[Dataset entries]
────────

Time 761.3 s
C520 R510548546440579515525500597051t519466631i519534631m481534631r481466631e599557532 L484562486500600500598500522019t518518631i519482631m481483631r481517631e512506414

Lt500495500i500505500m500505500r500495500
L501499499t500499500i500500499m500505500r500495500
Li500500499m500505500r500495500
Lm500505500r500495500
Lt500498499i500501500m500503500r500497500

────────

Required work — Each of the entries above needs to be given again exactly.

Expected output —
Time 761.3 s
C520 R510548546440579515525500597051t519466631i519534631m481534631r481466631e599557532 L484562486500600500598500522019t518518631i519482631m481483631r481517631e512506414

Lt500495500i500505500m500505500r500495500
L501499499t500499500i500500499m500505500r500495500
Li500500499m500505500r500495500
Lm500505500r500495500
Lt500498499i500501500m500503500r500497500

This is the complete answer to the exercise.